Die Grünen haben die Facharzt-Wartezeiten für Kassen- und Privatpatienten untersucht. Trotz leichter Besserung in NRW und im Ruhrgebiet ist vor allem bei der Terminvergabe in Praxen von Augenärzten und Radiologen Geduld gefragt – im Schnitt 25 Tage.
Essen.
Wohnen Sie im Rheinland oder Ostwestfalen und brauchen Sie einen Termin beim Radiologen oder Hautarzt? Sind Sie auch noch Kassenpatient? Die Chancen, dann kurzfristig beim Doktor klingeln zu können, sind schlecht. Aachener Arztkunden müssen im Schnitt 67 Tage auf eine Radiologen-Untersuchung warten. In Paderborn hat ein Röntgenexperte schon 180 Tage Wartezeit geboten.
Das ist natürlich ein Ausreißer. Der Alltag ist weniger extrem, auch wenn er den meisten meistens Geduld abverlangt: Im Ruhrgebiet warten die Kassenpatienten im Schnitt 25 Tage auf einen Facharzttermin. Privatversicherte schaffen das dagegen schon in sechs Tagen.

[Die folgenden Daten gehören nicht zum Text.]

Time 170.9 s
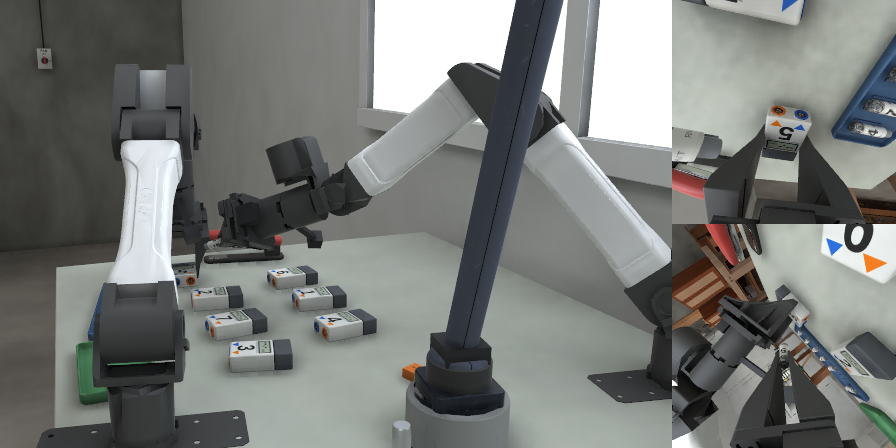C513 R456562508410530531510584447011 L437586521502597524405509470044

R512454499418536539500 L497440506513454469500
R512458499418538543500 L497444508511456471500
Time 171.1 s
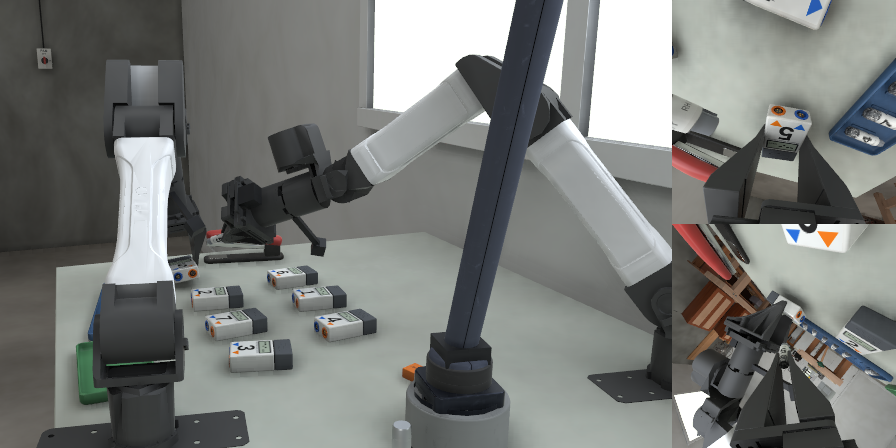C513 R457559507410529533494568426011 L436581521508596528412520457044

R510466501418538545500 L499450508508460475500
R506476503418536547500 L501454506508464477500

Grüne riefen in 405 Praxen an
Die NRW-Grünen machen sich etwa alle drei Jahre die Mühe, die Arztwartezeiten im Land zu dokumentieren. Sie tricksen ein bisschen und telefonieren mit 810 Anrufen 405 ausgewählte Fach-Praxen ab. In der ersten Runde melden sie sich als Kassenpatient, der einen Termin möchte, in der zweiten als Privatpatient mit gleichem Wunsch. Jetzt liegt – nach 2011 – wieder eine Untersuchung vor.
Das erste Ergebnis, wenig erstaunlich: In allen Regionen des Landes warten Kassenpatienten länger als Privatversicherte.

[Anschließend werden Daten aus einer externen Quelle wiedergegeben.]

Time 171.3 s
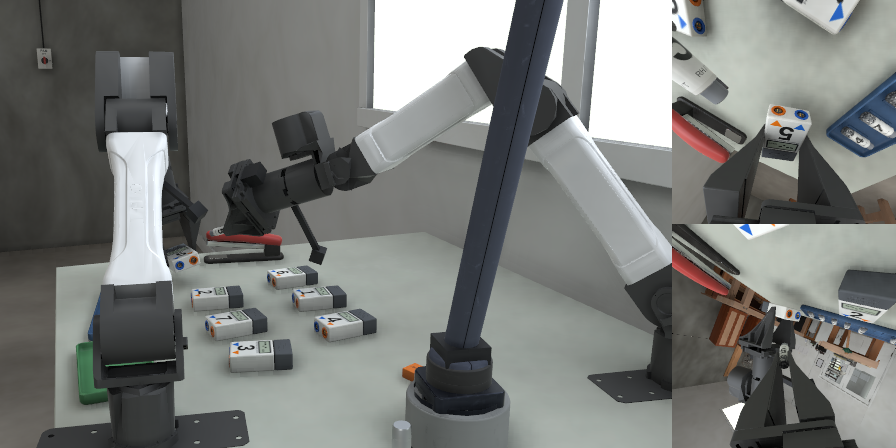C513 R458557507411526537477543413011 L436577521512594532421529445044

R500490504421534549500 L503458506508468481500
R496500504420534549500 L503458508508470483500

Große regionale Unterschiede
Zweitens: Auffällig sind regionale Unterschiede. In und um Bonn warten Kassenversicherte 24 Tage länger als „private“ auf den Facharztbesuch, in Münster sind es gerade zwölf Tage Differenz. 19 Tage groß ist der Unterschied im Ruhrgebiet, wo 90 Ärzte in Duisburg, Dortmund, Essen, Bochum, Gelsenkirchen und Oberhausen angerufen wurden. Die große Schwachstelle für Kassenpatienten sind hier die Augenarzt-Praxen.

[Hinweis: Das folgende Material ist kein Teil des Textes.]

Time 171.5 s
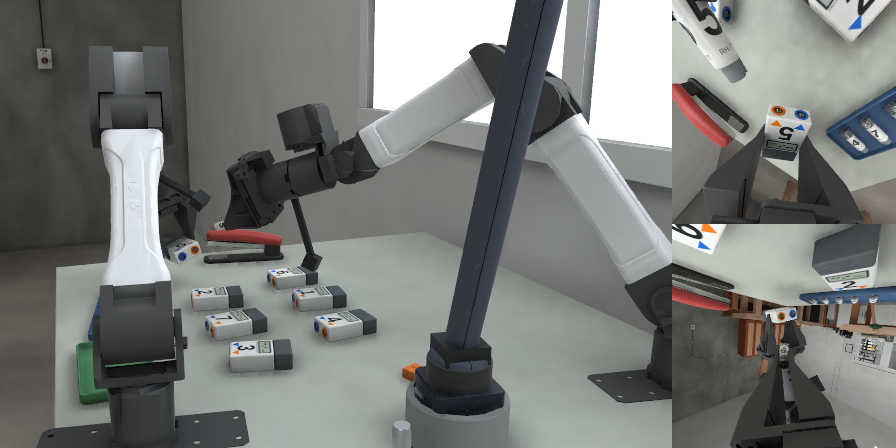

Drittens: Nach Radiologe, Haut- und Augenarzt sind auch die Wartezeiten bei Internist, Orthopäde und Kardiologe nicht kurz. Bei den Herz/Kreislaufexperten erhält man im Schnitt nach zwei Wochen einen Termin, als Privatpatient nach acht Tagen.
Höhn: Die Bürgerversicherung hilft
Viertens aber auch: Aus den ausführlichen Tabellen liest sich schon eine leichte Besserung heraus. 2011 mussten Kassenversicherte NRW-weit im Schnitt 23 Tage länger auf einen Facharzttermin als „Private“ warten. Heute 20 Tage.
Motor des Großvergleichs ist die grüne Bundestagsabgeordnete Bärbel Höhn. „Es ist nicht hinnehmbar, dass es solche Unterschiede gibt. Gerade für Kassenpatienten mit ernsthaften Problemen.“ Höhn kennt aber auch die Ursachen: „Wenn Ärzte für einen Privatpatienten mehr als das doppelte an Honorar bekommen, ist eine Bevorzugung bei der Terminvergabe nachvollziehbar.“ Deshalb verlangt ihre Partei den Systemwechsel: Die Bürgerversicherung soll kommen. „Hier zahlen alle nach ihrer Leistungsfähigkeit in einen Topf“, sagt die Abgeordnete.
Bundesregierung plant Terminservicestellen
Die schwarz-rote Bundesregierung geht einen Schritt, um den Krach um Wartezeiten zu entschärfen. Sie will „Terminservicestellen“. Bei Anruf sollen alle Patienten innerhalb eines Monats ein Arzt-Date bekommen. Der Gesetzentwurf ist noch im September zu erwarten. Ärzte laufen Sturm dagegen. Ihr zentrales Argument: Ja, es gibt Wartezeiten für Kassenpatienten. Aber es gibt sie nicht, wenn die Gesundheit akut gefährdet ist.
Auch die Grüne Höhn hält den Koalitionsplan nur für „teilweise sinnvoll“. Denn 70 Prozent der angerufenen Praxen sichern Kassenpatienten einen Termin binnen vier Wochen zu. Nur: „Fast 70 Prozent der privat Versicherten bekommen ein Angebot innerhalb der ersten drei Tage, vielfach noch am gleichen Tag“, sagt Höhn.